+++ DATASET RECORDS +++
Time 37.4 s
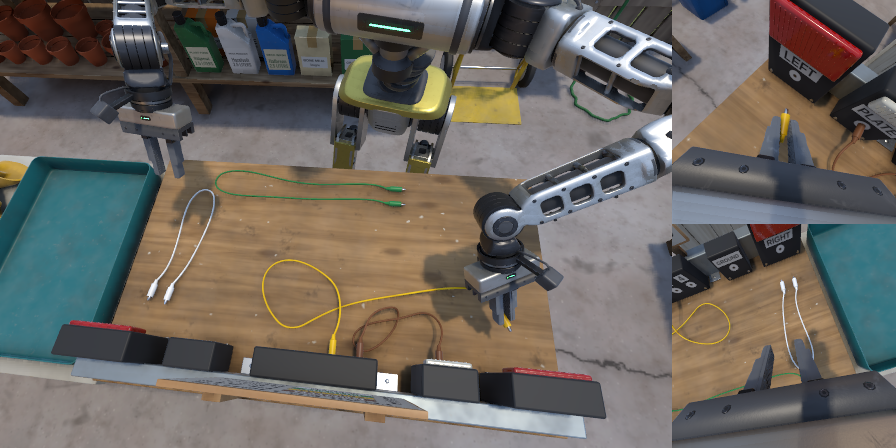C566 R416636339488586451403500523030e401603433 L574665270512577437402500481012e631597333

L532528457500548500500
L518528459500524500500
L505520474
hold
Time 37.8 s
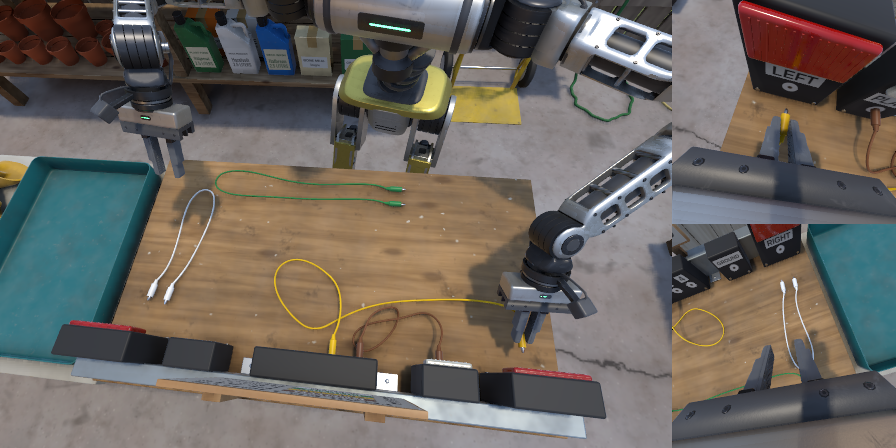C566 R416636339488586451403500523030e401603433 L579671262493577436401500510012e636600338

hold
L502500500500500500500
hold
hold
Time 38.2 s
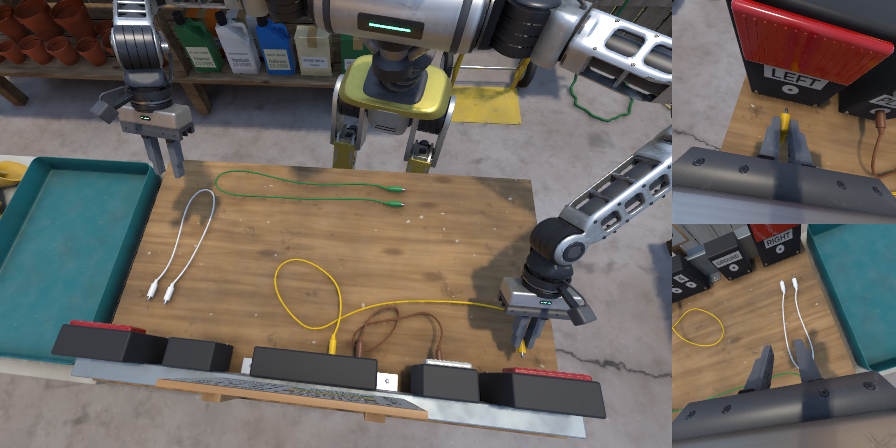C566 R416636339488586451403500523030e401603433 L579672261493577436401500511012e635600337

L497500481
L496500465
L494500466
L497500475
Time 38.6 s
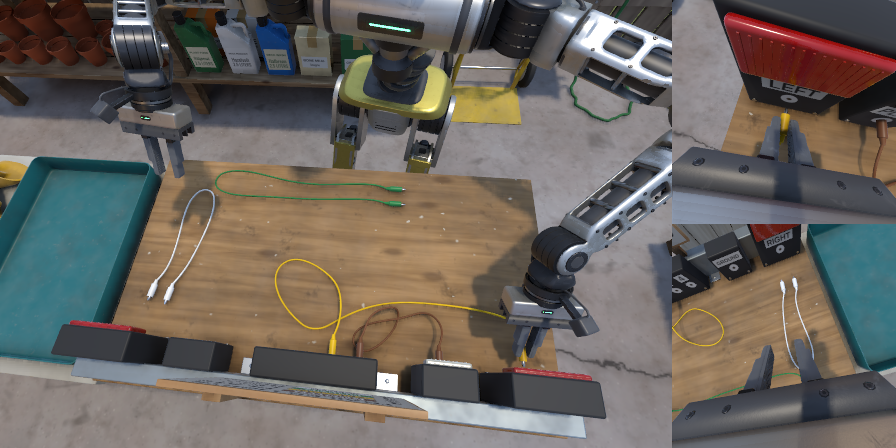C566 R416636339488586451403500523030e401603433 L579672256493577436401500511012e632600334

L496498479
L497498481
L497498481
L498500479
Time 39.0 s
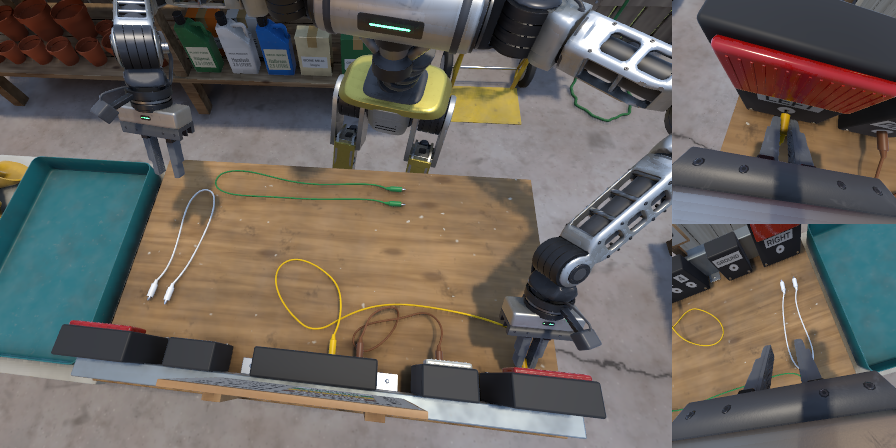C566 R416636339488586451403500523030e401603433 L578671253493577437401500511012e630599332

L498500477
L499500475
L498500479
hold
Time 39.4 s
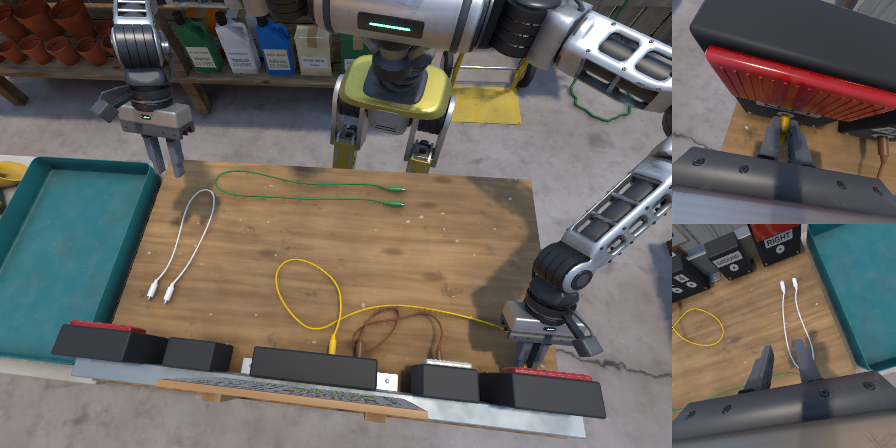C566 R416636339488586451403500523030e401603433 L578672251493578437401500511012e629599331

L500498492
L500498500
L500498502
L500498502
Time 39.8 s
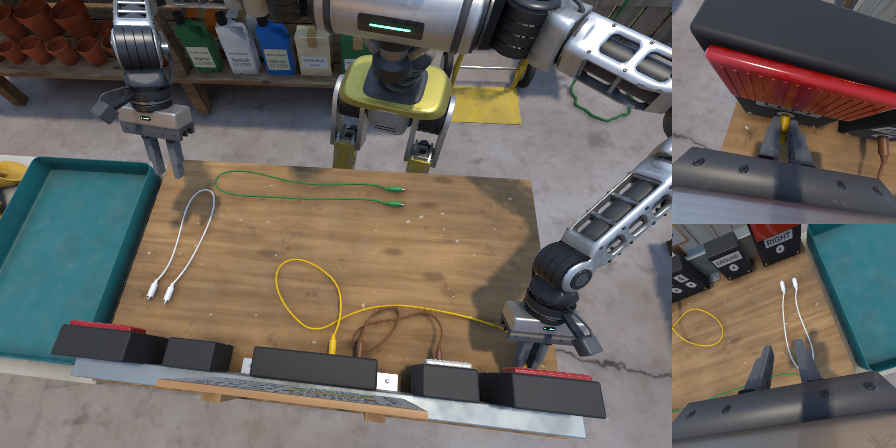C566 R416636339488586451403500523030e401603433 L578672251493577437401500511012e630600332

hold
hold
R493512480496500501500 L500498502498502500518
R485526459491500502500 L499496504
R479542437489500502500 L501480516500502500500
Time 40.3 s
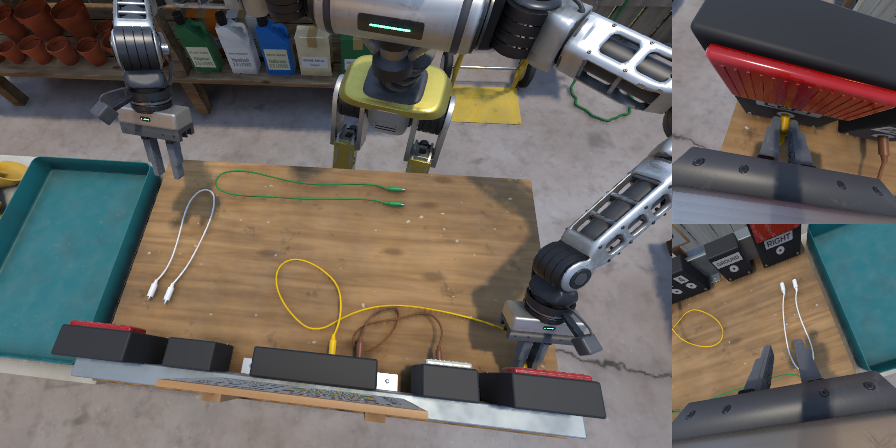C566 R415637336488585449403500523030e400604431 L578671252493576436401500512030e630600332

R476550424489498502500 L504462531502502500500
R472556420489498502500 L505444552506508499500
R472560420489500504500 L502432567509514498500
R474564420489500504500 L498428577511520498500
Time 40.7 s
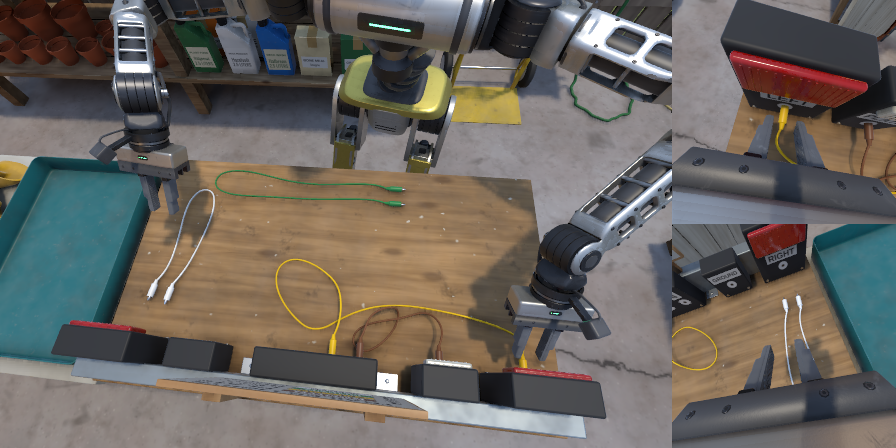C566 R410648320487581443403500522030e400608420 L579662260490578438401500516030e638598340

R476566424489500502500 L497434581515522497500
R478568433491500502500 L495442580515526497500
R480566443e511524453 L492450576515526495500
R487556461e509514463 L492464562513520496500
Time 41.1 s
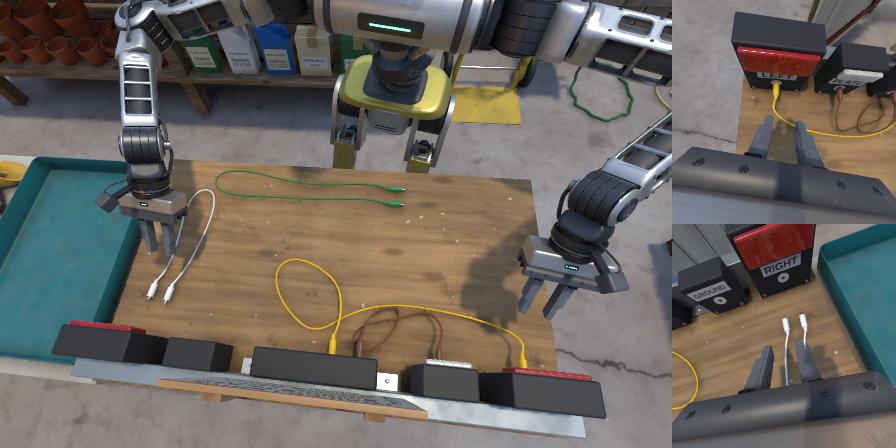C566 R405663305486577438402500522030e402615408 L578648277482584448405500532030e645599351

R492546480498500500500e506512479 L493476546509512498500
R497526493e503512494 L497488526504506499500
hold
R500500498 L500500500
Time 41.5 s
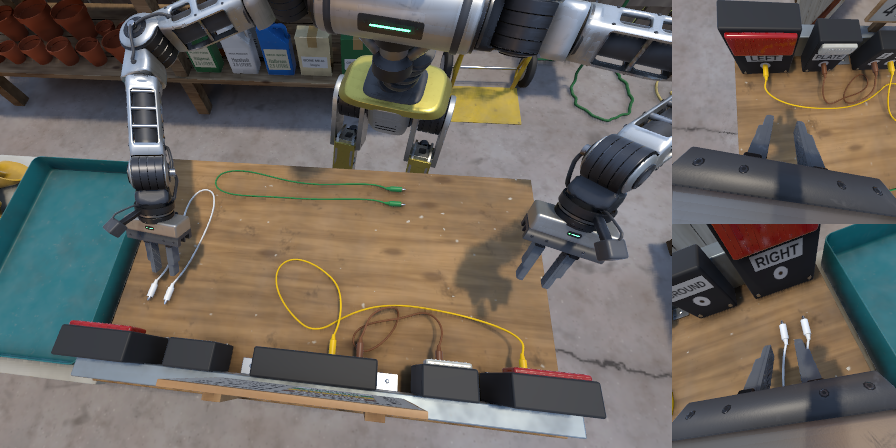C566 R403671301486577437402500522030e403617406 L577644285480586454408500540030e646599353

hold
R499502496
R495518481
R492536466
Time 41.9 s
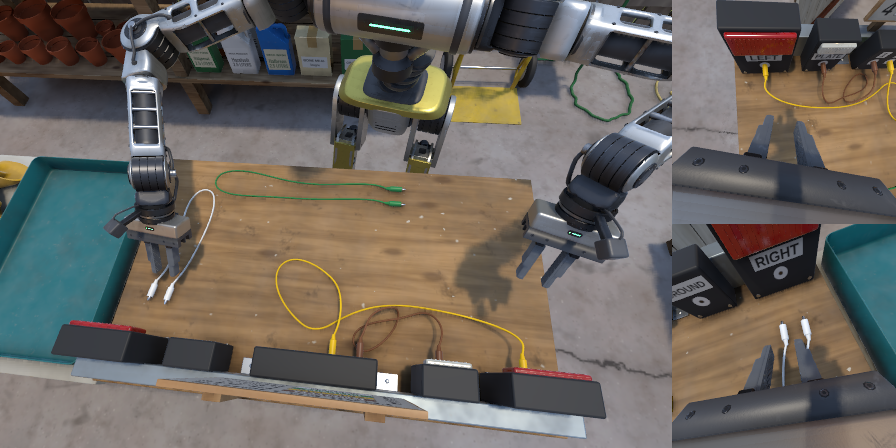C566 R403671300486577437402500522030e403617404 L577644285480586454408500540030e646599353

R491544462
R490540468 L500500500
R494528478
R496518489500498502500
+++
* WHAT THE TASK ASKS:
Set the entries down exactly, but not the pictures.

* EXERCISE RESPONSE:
Time 37.4 s
C566 R416636339488586451403500523030e401603433 L574665270512577437402500481012e631597333

L532528457500548500500
L518528459500524500500
L505520474
hold
Time 37.8 s
C566 R416636339488586451403500523030e401603433 L579671262493577436401500510012e636600338

hold
L502500500500500500500
hold
hold
Time 38.2 s
C566 R416636339488586451403500523030e401603433 L579672261493577436401500511012e635600337

L497500481
L496500465
L494500466
L497500475
Time 38.6 s
C566 R416636339488586451403500523030e401603433 L579672256493577436401500511012e632600334

L496498479
L497498481
L497498481
L498500479
Time 39.0 s
C566 R416636339488586451403500523030e401603433 L578671253493577437401500511012e630599332

L498500477
L499500475
L498500479
hold
Time 39.4 s
C566 R416636339488586451403500523030e401603433 L578672251493578437401500511012e629599331

L500498492
L500498500
L500498502
L500498502
Time 39.8 s
C566 R416636339488586451403500523030e401603433 L578672251493577437401500511012e630600332

hold
hold
R493512480496500501500 L500498502498502500518
R485526459491500502500 L499496504
R479542437489500502500 L501480516500502500500
Time 40.3 s
C566 R415637336488585449403500523030e400604431 L578671252493576436401500512030e630600332

R476550424489498502500 L504462531502502500500
R472556420489498502500 L505444552506508499500
R472560420489500504500 L502432567509514498500
R474564420489500504500 L498428577511520498500
Time 40.7 s
C566 R410648320487581443403500522030e400608420 L579662260490578438401500516030e638598340

R476566424489500502500 L497434581515522497500
R478568433491500502500 L495442580515526497500
R480566443e511524453 L492450576515526495500
R487556461e509514463 L492464562513520496500
Time 41.1 s
C566 R405663305486577438402500522030e402615408 L578648277482584448405500532030e645599351

R492546480498500500500e506512479 L493476546509512498500
R497526493e503512494 L497488526504506499500
hold
R500500498 L500500500
Time 41.5 s
C566 R403671301486577437402500522030e403617406 L577644285480586454408500540030e646599353

hold
R499502496
R495518481
R492536466
Time 41.9 s
C566 R403671300486577437402500522030e403617404 L577644285480586454408500540030e646599353

R491544462
R490540468 L500500500
R494528478
R496518489500498502500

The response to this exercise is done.